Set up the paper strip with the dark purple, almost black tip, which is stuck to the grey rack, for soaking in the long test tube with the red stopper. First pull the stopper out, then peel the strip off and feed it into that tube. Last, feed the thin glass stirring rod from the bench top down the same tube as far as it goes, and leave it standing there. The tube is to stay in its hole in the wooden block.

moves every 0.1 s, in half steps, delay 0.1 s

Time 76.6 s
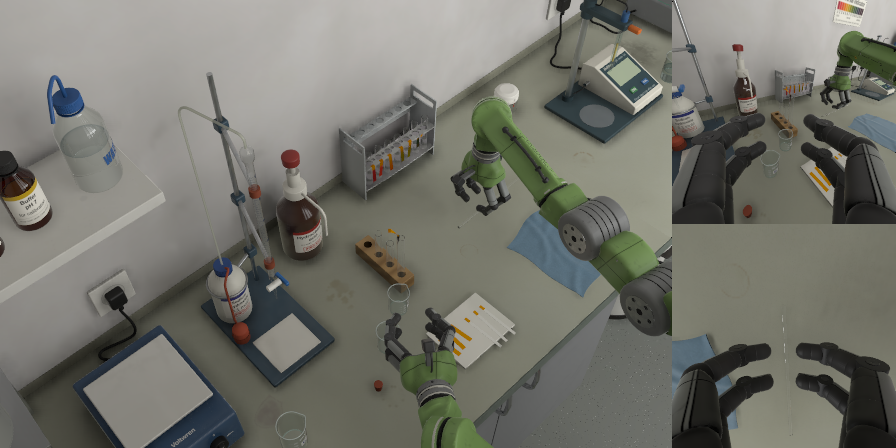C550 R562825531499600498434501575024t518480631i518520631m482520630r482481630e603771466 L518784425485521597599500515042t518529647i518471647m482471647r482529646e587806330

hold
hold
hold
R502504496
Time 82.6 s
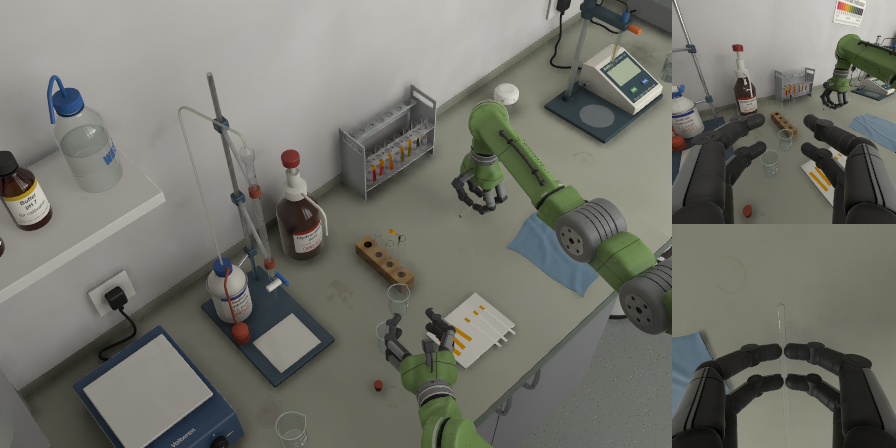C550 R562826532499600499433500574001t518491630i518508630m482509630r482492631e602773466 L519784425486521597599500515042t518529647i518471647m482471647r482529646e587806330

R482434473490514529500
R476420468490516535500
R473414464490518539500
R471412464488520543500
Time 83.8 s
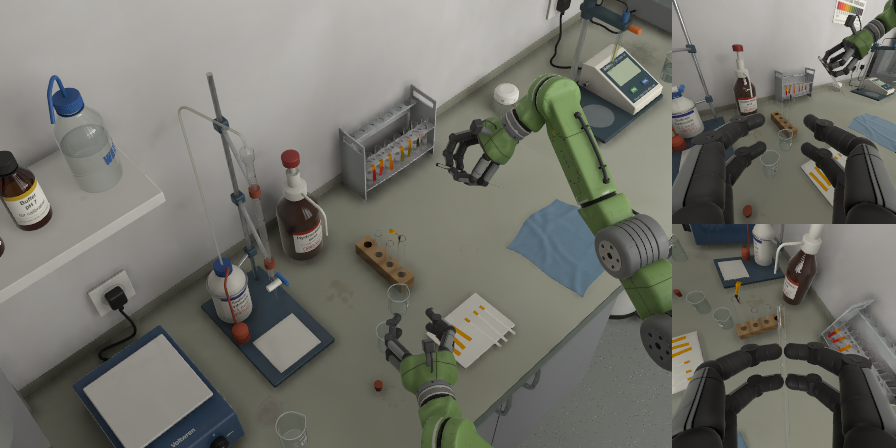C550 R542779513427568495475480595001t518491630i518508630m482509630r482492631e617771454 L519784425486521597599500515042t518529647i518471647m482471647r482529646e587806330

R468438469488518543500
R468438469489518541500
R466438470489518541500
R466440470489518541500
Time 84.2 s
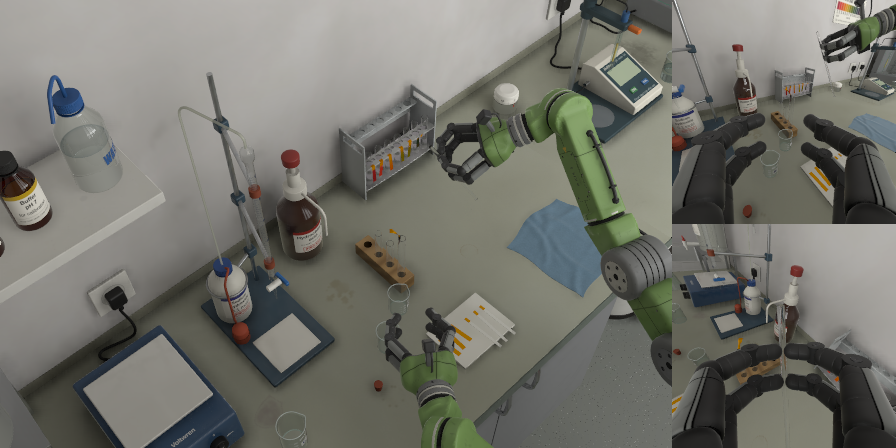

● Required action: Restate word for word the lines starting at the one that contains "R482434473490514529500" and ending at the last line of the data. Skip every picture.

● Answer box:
R482434473490514529500
R476420468490516535500
R473414464490518539500
R471412464488520543500
Time 83.8 s
C550 R542779513427568495475480595001t518491630i518508630m482509630r482492631e617771454 L519784425486521597599500515042t518529647i518471647m482471647r482529646e587806330

R468438469488518543500
R468438469489518541500
R466438470489518541500
R466440470489518541500
Time 84.2 s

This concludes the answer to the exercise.